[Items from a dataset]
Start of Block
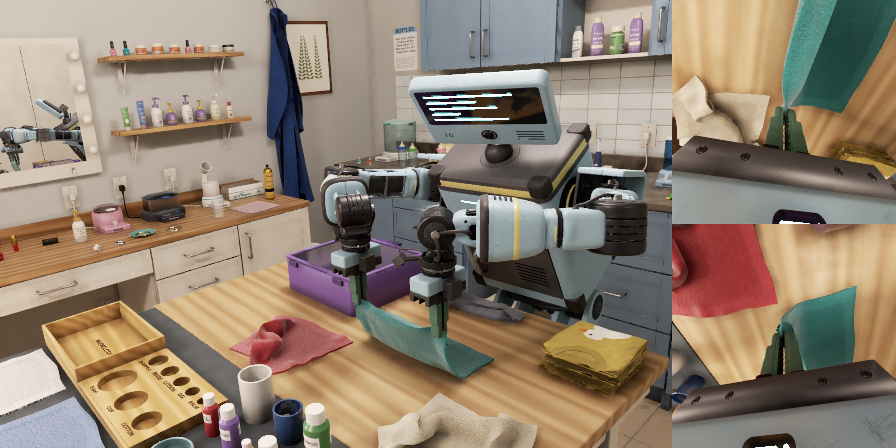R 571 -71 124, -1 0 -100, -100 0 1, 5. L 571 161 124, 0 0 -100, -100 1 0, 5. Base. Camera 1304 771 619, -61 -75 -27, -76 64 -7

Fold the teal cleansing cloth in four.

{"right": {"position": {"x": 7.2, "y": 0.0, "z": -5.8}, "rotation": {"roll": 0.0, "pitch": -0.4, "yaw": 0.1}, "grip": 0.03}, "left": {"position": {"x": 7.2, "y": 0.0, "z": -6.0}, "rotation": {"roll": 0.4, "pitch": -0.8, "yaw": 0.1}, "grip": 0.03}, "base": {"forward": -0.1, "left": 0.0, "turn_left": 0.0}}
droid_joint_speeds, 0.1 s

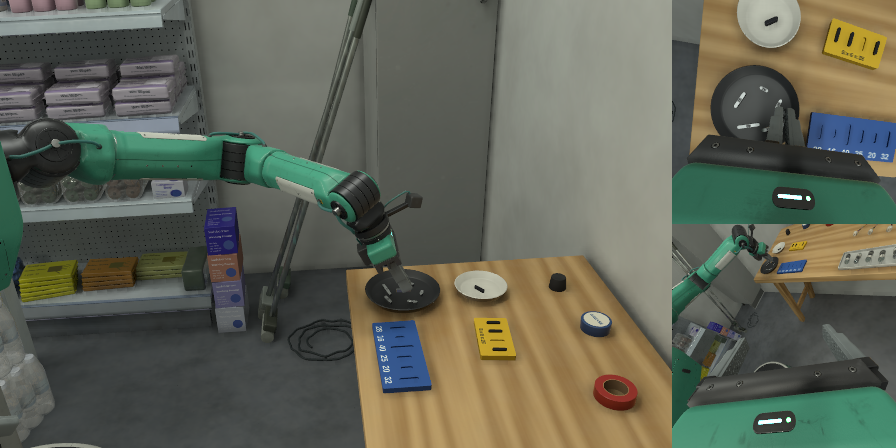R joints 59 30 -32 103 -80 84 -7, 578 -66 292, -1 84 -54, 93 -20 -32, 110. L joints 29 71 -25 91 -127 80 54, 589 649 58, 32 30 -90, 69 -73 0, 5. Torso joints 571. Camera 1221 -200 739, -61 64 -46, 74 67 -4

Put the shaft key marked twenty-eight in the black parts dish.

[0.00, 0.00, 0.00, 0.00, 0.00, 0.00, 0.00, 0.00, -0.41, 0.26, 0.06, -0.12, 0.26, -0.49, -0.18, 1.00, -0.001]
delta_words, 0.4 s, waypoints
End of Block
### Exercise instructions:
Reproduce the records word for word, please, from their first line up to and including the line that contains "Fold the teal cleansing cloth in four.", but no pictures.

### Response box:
R 571 -71 124, -1 0 -100, -100 0 1, 5. L 571 161 124, 0 0 -100, -100 1 0, 5. Base. Camera 1304 771 619, -61 -75 -27, -76 64 -7

Fold the teal cleansing cloth in four.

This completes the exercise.